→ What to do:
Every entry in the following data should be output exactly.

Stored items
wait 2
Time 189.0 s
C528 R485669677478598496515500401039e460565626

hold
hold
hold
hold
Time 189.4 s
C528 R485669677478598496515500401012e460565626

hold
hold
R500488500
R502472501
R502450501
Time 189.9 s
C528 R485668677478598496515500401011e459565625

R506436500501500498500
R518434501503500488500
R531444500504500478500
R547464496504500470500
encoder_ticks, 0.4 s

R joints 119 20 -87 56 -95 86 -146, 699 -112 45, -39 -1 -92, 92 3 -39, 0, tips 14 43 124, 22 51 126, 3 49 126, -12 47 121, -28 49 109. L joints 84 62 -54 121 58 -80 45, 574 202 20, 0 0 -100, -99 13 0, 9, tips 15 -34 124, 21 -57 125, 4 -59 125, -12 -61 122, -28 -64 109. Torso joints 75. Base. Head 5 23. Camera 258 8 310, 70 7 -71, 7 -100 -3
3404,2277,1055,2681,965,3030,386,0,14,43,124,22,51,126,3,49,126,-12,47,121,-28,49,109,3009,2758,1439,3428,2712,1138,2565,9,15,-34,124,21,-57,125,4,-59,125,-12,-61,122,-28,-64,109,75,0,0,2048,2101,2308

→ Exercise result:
wait 2
Time 189.0 s
C528 R485669677478598496515500401039e460565626

hold
hold
hold
hold
Time 189.4 s
C528 R485669677478598496515500401012e460565626

hold
hold
R500488500
R502472501
R502450501
Time 189.9 s
C528 R485668677478598496515500401011e459565625

R506436500501500498500
R518434501503500488500
R531444500504500478500
R547464496504500470500
encoder_ticks, 0.4 s

R joints 119 20 -87 56 -95 86 -146, 699 -112 45, -39 -1 -92, 92 3 -39, 0, tips 14 43 124, 22 51 126, 3 49 126, -12 47 121, -28 49 109. L joints 84 62 -54 121 58 -80 45, 574 202 20, 0 0 -100, -99 13 0, 9, tips 15 -34 124, 21 -57 125, 4 -59 125, -12 -61 122, -28 -64 109. Torso joints 75. Base. Head 5 23. Camera 258 8 310, 70 7 -71, 7 -100 -3
3404,2277,1055,2681,965,3030,386,0,14,43,124,22,51,126,3,49,126,-12,47,121,-28,49,109,3009,2758,1439,3428,2712,1138,2565,9,15,-34,124,21,-57,125,4,-59,125,-12,-61,122,-28,-64,109,75,0,0,2048,2101,2308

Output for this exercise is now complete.